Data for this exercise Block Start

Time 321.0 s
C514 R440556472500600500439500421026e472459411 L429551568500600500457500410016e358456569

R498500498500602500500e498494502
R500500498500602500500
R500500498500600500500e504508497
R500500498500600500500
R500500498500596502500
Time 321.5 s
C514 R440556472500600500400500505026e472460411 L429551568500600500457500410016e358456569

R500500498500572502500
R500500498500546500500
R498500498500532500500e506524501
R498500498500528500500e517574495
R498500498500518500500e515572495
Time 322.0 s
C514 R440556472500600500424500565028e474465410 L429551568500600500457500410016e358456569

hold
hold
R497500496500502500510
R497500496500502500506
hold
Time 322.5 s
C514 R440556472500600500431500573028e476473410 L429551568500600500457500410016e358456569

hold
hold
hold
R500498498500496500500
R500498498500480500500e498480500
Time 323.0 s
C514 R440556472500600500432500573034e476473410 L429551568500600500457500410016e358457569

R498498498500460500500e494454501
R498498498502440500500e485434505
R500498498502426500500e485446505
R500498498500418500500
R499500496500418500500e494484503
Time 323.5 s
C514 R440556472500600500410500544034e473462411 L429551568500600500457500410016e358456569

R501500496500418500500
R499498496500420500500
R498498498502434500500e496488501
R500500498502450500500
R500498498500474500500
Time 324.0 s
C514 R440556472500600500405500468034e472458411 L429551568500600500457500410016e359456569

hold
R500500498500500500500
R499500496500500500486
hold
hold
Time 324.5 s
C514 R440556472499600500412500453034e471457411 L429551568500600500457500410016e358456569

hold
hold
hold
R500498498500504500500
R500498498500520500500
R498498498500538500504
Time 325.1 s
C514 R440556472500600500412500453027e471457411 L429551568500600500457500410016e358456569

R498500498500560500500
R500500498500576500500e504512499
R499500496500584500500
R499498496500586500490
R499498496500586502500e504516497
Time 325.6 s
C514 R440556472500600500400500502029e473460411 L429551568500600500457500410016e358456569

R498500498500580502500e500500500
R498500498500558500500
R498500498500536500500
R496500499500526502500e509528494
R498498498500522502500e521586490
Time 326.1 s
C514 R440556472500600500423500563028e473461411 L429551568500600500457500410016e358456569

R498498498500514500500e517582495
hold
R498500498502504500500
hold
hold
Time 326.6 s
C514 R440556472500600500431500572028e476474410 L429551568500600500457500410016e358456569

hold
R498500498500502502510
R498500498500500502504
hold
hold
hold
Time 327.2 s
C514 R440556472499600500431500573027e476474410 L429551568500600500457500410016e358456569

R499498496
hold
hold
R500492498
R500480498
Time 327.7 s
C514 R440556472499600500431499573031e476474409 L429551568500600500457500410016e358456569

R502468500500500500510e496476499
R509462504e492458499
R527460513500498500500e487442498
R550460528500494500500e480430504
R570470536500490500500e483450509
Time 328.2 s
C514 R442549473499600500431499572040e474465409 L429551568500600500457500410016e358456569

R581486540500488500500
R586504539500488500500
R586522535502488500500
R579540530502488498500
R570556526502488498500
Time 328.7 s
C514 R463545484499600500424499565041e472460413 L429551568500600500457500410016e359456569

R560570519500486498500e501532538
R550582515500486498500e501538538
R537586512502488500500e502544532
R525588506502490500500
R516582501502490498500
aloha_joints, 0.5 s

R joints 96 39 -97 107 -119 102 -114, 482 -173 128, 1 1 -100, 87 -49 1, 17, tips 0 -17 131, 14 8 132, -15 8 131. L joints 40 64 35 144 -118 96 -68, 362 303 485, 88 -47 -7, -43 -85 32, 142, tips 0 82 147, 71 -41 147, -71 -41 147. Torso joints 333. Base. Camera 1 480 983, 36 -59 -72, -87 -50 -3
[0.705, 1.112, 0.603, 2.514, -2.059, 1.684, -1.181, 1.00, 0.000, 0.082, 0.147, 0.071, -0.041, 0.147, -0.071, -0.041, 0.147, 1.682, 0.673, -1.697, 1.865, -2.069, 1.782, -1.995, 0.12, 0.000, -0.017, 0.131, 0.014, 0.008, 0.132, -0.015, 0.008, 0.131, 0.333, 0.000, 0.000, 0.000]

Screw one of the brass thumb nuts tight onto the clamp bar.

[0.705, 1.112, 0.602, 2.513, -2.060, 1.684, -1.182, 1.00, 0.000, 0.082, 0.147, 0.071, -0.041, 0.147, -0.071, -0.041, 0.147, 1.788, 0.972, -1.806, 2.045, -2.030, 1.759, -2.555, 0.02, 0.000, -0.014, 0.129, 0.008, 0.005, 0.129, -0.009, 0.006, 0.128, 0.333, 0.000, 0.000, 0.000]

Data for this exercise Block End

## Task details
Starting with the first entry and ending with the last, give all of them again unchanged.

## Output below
Time 321.0 s
C514 R440556472500600500439500421026e472459411 L429551568500600500457500410016e358456569

R498500498500602500500e498494502
R500500498500602500500
R500500498500600500500e504508497
R500500498500600500500
R500500498500596502500
Time 321.5 s
C514 R440556472500600500400500505026e472460411 L429551568500600500457500410016e358456569

R500500498500572502500
R500500498500546500500
R498500498500532500500e506524501
R498500498500528500500e517574495
R498500498500518500500e515572495
Time 322.0 s
C514 R440556472500600500424500565028e474465410 L429551568500600500457500410016e358456569

hold
hold
R497500496500502500510
R497500496500502500506
hold
Time 322.5 s
C514 R440556472500600500431500573028e476473410 L429551568500600500457500410016e358456569

hold
hold
hold
R500498498500496500500
R500498498500480500500e498480500
Time 323.0 s
C514 R440556472500600500432500573034e476473410 L429551568500600500457500410016e358457569

R498498498500460500500e494454501
R498498498502440500500e485434505
R500498498502426500500e485446505
R500498498500418500500
R499500496500418500500e494484503
Time 323.5 s
C514 R440556472500600500410500544034e473462411 L429551568500600500457500410016e358456569

R501500496500418500500
R499498496500420500500
R498498498502434500500e496488501
R500500498502450500500
R500498498500474500500
Time 324.0 s
C514 R440556472500600500405500468034e472458411 L429551568500600500457500410016e359456569

hold
R500500498500500500500
R499500496500500500486
hold
hold
Time 324.5 s
C514 R440556472499600500412500453034e471457411 L429551568500600500457500410016e358456569

hold
hold
hold
R500498498500504500500
R500498498500520500500
R498498498500538500504
Time 325.1 s
C514 R440556472500600500412500453027e471457411 L429551568500600500457500410016e358456569

R498500498500560500500
R500500498500576500500e504512499
R499500496500584500500
R499498496500586500490
R499498496500586502500e504516497
Time 325.6 s
C514 R440556472500600500400500502029e473460411 L429551568500600500457500410016e358456569

R498500498500580502500e500500500
R498500498500558500500
R498500498500536500500
R496500499500526502500e509528494
R498498498500522502500e521586490
Time 326.1 s
C514 R440556472500600500423500563028e473461411 L429551568500600500457500410016e358456569

R498498498500514500500e517582495
hold
R498500498502504500500
hold
hold
Time 326.6 s
C514 R440556472500600500431500572028e476474410 L429551568500600500457500410016e358456569

hold
R498500498500502502510
R498500498500500502504
hold
hold
hold
Time 327.2 s
C514 R440556472499600500431500573027e476474410 L429551568500600500457500410016e358456569

R499498496
hold
hold
R500492498
R500480498
Time 327.7 s
C514 R440556472499600500431499573031e476474409 L429551568500600500457500410016e358456569

R502468500500500500510e496476499
R509462504e492458499
R527460513500498500500e487442498
R550460528500494500500e480430504
R570470536500490500500e483450509
Time 328.2 s
C514 R442549473499600500431499572040e474465409 L429551568500600500457500410016e358456569

R581486540500488500500
R586504539500488500500
R586522535502488500500
R579540530502488498500
R570556526502488498500
Time 328.7 s
C514 R463545484499600500424499565041e472460413 L429551568500600500457500410016e359456569

R560570519500486498500e501532538
R550582515500486498500e501538538
R537586512502488500500e502544532
R525588506502490500500
R516582501502490498500
aloha_joints, 0.5 s

R joints 96 39 -97 107 -119 102 -114, 482 -173 128, 1 1 -100, 87 -49 1, 17, tips 0 -17 131, 14 8 132, -15 8 131. L joints 40 64 35 144 -118 96 -68, 362 303 485, 88 -47 -7, -43 -85 32, 142, tips 0 82 147, 71 -41 147, -71 -41 147. Torso joints 333. Base. Camera 1 480 983, 36 -59 -72, -87 -50 -3
[0.705, 1.112, 0.603, 2.514, -2.059, 1.684, -1.181, 1.00, 0.000, 0.082, 0.147, 0.071, -0.041, 0.147, -0.071, -0.041, 0.147, 1.682, 0.673, -1.697, 1.865, -2.069, 1.782, -1.995, 0.12, 0.000, -0.017, 0.131, 0.014, 0.008, 0.132, -0.015, 0.008, 0.131, 0.333, 0.000, 0.000, 0.000]

Screw one of the brass thumb nuts tight onto the clamp bar.

[0.705, 1.112, 0.602, 2.513, -2.060, 1.684, -1.182, 1.00, 0.000, 0.082, 0.147, 0.071, -0.041, 0.147, -0.071, -0.041, 0.147, 1.788, 0.972, -1.806, 2.045, -2.030, 1.759, -2.555, 0.02, 0.000, -0.014, 0.129, 0.008, 0.005, 0.129, -0.009, 0.006, 0.128, 0.333, 0.000, 0.000, 0.000]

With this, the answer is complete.